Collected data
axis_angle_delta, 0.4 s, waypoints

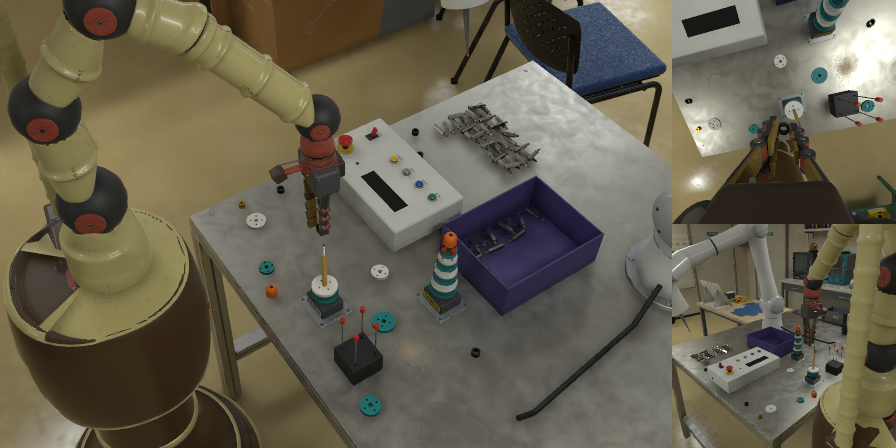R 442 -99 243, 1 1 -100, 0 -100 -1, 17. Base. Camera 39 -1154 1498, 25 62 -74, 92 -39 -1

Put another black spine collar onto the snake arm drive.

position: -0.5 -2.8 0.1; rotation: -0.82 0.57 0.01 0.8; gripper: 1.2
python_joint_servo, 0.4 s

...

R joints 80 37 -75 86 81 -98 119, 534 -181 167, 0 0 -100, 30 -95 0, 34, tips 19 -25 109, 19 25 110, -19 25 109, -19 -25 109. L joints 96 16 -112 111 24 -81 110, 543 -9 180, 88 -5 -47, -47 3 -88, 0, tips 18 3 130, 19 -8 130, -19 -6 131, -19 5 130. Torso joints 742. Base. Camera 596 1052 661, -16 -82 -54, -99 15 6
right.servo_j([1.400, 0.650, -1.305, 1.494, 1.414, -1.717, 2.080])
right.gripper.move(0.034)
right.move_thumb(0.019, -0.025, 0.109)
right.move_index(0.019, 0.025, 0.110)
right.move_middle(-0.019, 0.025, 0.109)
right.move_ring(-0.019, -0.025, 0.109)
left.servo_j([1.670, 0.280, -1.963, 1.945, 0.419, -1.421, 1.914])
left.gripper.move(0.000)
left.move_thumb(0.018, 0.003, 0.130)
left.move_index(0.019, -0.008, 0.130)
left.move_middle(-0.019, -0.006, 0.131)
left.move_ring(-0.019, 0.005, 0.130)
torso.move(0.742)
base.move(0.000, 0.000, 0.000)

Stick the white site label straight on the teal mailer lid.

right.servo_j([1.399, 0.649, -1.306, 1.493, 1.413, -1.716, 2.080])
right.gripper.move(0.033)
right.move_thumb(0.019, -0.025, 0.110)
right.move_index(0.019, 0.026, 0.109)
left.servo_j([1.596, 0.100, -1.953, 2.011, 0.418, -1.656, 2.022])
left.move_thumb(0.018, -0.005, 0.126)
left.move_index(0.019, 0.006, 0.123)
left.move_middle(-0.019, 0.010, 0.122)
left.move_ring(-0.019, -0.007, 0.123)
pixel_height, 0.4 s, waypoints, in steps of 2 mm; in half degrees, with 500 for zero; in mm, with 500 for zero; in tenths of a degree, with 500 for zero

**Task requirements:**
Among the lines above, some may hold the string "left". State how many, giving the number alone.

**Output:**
11